語音 SDK 會整合 Microsoft 音訊堆疊 (MAS)，讓任何應用程式或產品都可以在輸入音訊上使用其音訊處理功能。如需概觀，請參閱音訊處理文件。

在本文中，您會了解如何搭配使用 Microsoft 音訊堆疊 (MAS) 與語音 SDK。

重要

在適用於 C++ 和 C# v1.33.0 和更新版本的語音 SDK 上，您必須在 Windows 上安裝 Microsoft.CognitiveServices.Speech.Extension.MAS 套件，才能使用 Microsoft 音訊堆疊，如果您使用 NuGet 安裝語音 SDK，則需在 Linux 上安裝該套件。

預設選項

此範例展示如何在裝置的預設麥克風輸入上，使用 MAS 與所有預設的增強功能選項搭配。

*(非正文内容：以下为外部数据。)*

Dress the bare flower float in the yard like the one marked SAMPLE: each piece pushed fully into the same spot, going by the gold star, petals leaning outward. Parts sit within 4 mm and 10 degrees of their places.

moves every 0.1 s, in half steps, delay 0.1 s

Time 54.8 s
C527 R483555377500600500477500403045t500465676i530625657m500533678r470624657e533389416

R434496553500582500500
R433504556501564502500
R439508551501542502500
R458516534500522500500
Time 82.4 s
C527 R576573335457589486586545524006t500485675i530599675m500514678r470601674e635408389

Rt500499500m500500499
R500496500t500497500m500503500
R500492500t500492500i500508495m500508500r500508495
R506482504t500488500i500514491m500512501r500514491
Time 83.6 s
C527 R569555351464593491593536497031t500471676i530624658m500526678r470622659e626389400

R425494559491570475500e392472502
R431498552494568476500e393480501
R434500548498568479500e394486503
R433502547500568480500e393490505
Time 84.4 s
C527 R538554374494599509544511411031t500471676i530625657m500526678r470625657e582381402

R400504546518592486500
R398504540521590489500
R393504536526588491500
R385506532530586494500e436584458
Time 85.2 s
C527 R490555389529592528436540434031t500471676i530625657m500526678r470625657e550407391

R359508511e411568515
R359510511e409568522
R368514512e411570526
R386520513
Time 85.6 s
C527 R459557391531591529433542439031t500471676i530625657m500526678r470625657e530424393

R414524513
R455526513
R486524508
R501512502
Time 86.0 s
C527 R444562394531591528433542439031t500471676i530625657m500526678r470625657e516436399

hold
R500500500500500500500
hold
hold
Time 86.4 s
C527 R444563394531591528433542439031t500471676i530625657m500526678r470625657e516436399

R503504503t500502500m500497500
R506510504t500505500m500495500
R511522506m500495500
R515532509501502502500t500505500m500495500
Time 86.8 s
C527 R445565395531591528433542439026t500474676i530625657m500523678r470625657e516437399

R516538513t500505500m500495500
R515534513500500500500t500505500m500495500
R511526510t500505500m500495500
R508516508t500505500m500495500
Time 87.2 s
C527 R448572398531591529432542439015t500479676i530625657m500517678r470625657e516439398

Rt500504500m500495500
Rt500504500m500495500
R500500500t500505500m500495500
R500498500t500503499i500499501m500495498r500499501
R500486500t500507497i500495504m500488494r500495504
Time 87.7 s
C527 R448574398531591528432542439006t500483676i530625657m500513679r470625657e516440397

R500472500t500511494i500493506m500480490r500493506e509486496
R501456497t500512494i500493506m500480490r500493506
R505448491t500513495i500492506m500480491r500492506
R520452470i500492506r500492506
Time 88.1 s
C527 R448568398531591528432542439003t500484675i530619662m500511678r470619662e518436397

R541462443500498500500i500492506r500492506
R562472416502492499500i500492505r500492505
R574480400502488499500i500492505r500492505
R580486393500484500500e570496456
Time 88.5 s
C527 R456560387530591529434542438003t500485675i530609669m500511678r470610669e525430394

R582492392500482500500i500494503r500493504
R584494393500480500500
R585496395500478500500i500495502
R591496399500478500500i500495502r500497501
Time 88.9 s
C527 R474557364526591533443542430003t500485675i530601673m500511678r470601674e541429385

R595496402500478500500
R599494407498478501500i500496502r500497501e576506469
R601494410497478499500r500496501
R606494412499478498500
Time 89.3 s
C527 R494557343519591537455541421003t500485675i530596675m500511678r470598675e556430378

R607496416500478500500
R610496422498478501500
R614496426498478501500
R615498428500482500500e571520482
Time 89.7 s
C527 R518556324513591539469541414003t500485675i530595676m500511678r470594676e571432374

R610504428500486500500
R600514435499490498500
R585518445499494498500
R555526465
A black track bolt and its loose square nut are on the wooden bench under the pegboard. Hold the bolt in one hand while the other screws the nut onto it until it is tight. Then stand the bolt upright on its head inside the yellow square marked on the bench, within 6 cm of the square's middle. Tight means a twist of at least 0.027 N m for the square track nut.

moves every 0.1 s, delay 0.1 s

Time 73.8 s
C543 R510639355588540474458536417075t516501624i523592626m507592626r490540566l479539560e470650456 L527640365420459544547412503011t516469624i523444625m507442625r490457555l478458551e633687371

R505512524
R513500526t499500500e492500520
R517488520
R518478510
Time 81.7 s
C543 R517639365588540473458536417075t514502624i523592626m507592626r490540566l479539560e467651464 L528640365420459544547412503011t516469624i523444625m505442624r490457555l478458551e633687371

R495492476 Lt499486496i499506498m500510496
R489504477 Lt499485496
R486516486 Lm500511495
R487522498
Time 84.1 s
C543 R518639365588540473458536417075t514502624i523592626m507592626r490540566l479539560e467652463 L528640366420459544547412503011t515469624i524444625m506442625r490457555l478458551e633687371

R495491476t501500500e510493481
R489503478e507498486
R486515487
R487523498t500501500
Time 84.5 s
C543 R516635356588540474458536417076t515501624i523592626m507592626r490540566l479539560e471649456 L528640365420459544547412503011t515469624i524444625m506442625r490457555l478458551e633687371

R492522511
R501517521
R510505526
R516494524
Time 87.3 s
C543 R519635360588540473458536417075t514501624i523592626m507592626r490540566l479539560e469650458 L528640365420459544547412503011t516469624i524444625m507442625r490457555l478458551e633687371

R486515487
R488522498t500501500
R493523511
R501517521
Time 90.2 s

var speechConfig = SpeechConfig.FromSubscription("YourSubscriptionKey", "YourServiceRegion");

var audioProcessingOptions = AudioProcessingOptions.Create(AudioProcessingConstants.AUDIO_INPUT_PROCESSING_ENABLE_DEFAULT);
var audioInput = AudioConfig.FromDefaultMicrophoneInput(audioProcessingOptions);

var recognizer = new SpeechRecognizer(speechConfig, audioInput);

auto speechConfig = SpeechConfig::FromSubscription("YourSubscriptionKey", "YourServiceRegion");

auto audioProcessingOptions = AudioProcessingOptions::Create(AUDIO_INPUT_PROCESSING_ENABLE_DEFAULT);
auto audioInput = AudioConfig::FromDefaultMicrophoneInput(audioProcessingOptions);

auto recognizer = SpeechRecognizer::FromConfig(speechConfig, audioInput);

SpeechConfig speechConfig = SpeechConfig.fromSubscription("YourSubscriptionKey", "YourServiceRegion");

AudioProcessingOptions audioProcessingOptions = AudioProcessingOptions.create(AudioProcessingConstants.AUDIO_INPUT_PROCESSING_ENABLE_DEFAULT);
AudioConfig audioInput = AudioConfig.fromDefaultMicrophoneInput(audioProcessingOptions);

SpeechRecognizer recognizer = new SpeechRecognizer(speechConfig, audioInput);

預設麥克風幾何

此範例展示如何在指定的音訊輸入裝置上，使用 MAS 與預先定義的麥克風幾何搭配。在此範例中：

增強功能選項 - 預設的增強功能會套用至輸入音訊串流。
預設幾何 - 預設幾何代表線性雙麥克風陣列。
音訊輸入裝置 - 音訊輸入裝置識別碼是 hw:0,1。如需如何選取音訊輸入裝置的詳細資訊，請參閱作法：使用語音 SDK 選取音訊輸入裝置。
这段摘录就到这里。